The weight of the occasion was not lost on Lee, who addressed the elephant in the room — Neil Peart — with characteristic directness and unexpected humor. “Neil is irreplaceable,” he told reporters afterward, “and if he had something to say to us right now, he’d probably say, ‘You guys are idiots.’” He paused, then added: “But, you know, music lives beyond tragedy, beyond anything that can happen in your life.”
That line — music lives beyond tragedy — is the emotional center of everything happening around Rush right now. Peart died on January 7, 2020, after a three-and-a-half-year battle with brain cancer, at the age of 67. In the immediate aftermath, the future of Rush as a band seemed definitively closed. Lifeson said at the time: “There’s no way Rush will ever exist again, because Neil’s not here to be a part of it. That’s not to say that we can’t do other things, and we can’t do things that benefit our communities and all of that.” Lee and Lifeson confirmed in 2018 — even before Peart’s death — that the band had effectively disbanded.

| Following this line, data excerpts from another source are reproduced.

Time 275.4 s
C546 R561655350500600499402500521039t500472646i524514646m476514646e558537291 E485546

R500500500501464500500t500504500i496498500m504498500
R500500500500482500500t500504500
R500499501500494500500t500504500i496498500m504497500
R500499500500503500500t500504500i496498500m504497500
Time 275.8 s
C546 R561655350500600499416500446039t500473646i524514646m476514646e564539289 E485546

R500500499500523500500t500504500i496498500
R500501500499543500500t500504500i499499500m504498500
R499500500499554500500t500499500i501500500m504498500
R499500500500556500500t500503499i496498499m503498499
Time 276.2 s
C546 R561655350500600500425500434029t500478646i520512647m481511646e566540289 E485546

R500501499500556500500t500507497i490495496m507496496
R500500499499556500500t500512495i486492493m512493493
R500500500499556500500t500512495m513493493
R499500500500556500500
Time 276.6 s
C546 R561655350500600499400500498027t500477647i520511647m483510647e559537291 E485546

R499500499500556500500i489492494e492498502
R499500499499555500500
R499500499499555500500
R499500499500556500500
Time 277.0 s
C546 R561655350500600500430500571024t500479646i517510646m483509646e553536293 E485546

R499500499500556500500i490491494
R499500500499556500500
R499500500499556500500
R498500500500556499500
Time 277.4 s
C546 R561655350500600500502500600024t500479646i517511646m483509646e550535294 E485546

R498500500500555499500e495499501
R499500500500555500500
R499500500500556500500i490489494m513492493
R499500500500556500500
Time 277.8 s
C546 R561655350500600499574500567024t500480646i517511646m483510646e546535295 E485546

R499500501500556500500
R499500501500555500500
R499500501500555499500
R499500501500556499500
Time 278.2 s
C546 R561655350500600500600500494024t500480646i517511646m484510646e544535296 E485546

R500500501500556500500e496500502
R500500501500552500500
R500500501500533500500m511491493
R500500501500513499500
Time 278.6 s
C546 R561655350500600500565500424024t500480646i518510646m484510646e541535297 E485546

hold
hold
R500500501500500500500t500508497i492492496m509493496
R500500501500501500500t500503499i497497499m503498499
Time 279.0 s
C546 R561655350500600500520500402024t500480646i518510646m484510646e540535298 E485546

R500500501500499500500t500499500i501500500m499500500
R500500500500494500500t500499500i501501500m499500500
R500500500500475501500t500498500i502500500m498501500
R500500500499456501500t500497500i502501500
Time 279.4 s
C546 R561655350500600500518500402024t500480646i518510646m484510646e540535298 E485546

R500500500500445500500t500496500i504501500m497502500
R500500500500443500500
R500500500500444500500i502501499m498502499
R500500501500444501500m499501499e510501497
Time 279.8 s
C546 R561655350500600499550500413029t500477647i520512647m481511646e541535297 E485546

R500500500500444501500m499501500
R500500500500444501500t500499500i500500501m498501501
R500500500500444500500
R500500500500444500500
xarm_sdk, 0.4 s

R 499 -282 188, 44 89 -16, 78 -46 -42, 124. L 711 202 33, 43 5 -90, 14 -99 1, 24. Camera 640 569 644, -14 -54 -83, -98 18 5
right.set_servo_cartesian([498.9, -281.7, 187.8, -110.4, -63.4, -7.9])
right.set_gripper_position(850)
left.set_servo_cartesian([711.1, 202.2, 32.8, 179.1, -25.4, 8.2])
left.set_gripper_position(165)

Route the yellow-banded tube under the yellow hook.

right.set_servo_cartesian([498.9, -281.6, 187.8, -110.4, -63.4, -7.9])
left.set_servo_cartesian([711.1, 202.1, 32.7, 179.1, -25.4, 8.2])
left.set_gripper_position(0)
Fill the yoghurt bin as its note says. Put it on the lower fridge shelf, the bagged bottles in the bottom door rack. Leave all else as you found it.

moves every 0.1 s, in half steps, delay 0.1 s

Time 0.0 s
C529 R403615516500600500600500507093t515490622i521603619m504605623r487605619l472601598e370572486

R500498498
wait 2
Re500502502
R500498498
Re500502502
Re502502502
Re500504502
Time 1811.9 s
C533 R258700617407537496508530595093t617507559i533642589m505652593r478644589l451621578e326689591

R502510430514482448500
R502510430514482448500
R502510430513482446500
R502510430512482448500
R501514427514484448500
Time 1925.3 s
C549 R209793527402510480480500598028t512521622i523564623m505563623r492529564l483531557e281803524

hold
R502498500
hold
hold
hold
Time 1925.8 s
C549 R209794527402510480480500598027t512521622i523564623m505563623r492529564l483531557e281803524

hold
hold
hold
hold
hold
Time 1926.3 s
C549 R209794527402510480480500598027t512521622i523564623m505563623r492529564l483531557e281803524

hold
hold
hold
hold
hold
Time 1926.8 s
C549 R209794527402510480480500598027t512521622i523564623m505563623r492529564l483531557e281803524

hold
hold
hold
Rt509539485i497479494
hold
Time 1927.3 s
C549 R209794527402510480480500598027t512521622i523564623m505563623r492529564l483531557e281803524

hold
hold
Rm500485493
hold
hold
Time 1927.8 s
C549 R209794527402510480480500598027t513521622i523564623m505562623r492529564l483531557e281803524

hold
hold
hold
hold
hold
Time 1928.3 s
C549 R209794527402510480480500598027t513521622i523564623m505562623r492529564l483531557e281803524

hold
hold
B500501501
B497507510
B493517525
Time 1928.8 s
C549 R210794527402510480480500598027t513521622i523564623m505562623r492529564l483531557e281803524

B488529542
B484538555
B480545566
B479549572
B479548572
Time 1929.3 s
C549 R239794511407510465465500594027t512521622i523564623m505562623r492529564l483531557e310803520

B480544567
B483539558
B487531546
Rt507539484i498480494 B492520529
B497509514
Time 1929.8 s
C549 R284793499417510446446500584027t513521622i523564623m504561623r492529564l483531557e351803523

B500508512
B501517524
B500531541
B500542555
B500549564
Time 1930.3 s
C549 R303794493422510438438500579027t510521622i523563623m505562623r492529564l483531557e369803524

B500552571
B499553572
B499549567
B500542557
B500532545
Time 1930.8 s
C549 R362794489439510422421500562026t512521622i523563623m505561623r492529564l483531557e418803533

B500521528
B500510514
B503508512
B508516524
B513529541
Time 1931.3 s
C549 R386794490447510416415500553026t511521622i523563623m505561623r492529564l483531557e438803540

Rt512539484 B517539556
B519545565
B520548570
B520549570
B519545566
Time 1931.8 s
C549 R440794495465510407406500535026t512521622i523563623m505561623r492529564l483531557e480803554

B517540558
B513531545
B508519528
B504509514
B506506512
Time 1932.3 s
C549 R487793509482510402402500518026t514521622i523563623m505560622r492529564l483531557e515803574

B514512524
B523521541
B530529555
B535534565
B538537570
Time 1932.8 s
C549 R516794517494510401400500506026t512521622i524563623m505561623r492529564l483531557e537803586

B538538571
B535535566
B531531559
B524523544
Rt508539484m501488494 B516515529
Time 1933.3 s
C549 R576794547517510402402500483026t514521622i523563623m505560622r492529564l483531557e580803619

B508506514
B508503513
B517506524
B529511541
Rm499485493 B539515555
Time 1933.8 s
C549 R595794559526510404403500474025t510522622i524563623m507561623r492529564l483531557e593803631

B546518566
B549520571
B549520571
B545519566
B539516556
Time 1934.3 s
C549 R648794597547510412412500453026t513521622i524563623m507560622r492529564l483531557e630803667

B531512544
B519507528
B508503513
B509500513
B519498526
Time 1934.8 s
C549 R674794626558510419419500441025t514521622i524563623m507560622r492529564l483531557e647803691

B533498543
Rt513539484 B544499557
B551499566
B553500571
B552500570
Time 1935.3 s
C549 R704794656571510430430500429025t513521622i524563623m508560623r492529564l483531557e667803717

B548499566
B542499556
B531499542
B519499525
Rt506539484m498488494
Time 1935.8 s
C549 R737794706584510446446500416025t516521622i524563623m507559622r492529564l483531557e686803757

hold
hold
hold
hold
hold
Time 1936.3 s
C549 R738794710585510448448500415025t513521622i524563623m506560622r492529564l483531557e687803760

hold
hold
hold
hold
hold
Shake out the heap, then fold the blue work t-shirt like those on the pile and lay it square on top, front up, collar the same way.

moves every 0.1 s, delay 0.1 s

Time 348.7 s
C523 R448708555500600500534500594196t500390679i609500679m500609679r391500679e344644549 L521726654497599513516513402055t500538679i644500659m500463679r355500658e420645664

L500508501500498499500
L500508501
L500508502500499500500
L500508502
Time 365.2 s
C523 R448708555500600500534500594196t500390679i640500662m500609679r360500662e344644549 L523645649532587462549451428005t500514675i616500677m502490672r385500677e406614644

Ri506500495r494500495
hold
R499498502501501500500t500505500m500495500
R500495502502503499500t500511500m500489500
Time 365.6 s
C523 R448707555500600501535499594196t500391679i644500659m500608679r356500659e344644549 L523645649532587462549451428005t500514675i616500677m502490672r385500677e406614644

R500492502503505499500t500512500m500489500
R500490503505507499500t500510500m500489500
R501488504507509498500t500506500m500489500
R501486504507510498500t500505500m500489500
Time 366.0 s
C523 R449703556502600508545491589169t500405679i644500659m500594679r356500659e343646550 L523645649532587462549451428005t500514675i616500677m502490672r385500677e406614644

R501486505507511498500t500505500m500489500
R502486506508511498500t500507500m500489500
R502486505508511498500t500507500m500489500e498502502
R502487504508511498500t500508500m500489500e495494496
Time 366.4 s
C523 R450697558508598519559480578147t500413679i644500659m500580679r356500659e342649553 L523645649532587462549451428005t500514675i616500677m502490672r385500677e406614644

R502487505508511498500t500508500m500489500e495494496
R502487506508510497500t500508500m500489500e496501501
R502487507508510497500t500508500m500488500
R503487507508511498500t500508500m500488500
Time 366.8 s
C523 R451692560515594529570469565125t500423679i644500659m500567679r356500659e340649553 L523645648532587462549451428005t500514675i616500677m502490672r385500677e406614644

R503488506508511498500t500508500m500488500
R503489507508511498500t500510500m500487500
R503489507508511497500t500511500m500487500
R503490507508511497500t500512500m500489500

Then something shifted. In October of 2025, Lee and Lifeson announced the Fifty Something tour, which quickly expanded from multiple nights in a few North American cities to an 86-date world tour. Their announcement was candid and deeply personal. “It’s been over 10 years since Alex and I have performed the music of Rush alongside our fallen bandmate and friend Neil,” they wrote. “A lifetime’s worth of songs that we had put our cumulative hearts and souls into writing, recording and playing together onstage. And so, after all that has gone down since that last show, Alex and I have done some serious soul searching and come to the decision that we f***ing miss it, and that it’s time for a celebration of 50-something years of Rush music.”
The response was overwhelming — the initial 22 dates sold out immediately, which encouraged additional shows, resulting in a total of 58 shows in 24 cities and over half a million tickets sold for 2026 alone. Lee elaborated on the creative energy building inside the rehearsal room: “We can’t wait to get back to all these cities we haven’t played in so long, as well as hitting some new places we’ve yet to play. Both Alex and I are loving the hours of rehearsal time we’re spending with Anika and now Loren, learning around 40 songs which will enable us to keep the shows evolving, playing some different songs on different nights.”
Rush have a long and decorated history with the Junos — they won Group of the Year back-to-back in 1978 and 1979 and have taken home 10 Juno Awards in total, including the inaugural award for best hard rock and metal album in 1991 for Presto. Beyond Canada, the band’s legacy is staggering — over 45 million albums sold worldwide, seven Grammy Award nominations, billions of streams, and induction into the Canadian Music Hall of Fame, the Rock and Roll Hall of Fame, and the Canadian Songwriters Hall of Fame. They are notably recognized for achieving the third most consecutive gold and platinum studio albums by a rock band behind only the Beatles and the Rolling Stones.

The Fifty Something tour kicks off June 7, 2026, with a four-night stand at the Forum in Los Angeles — the same venue where Rush played its final show with Peart on August 1, 2015. That is not a coincidence. It is a full circle. And the Juno Awards performance — one song, one night, one packed arena — was the opening act for all of it.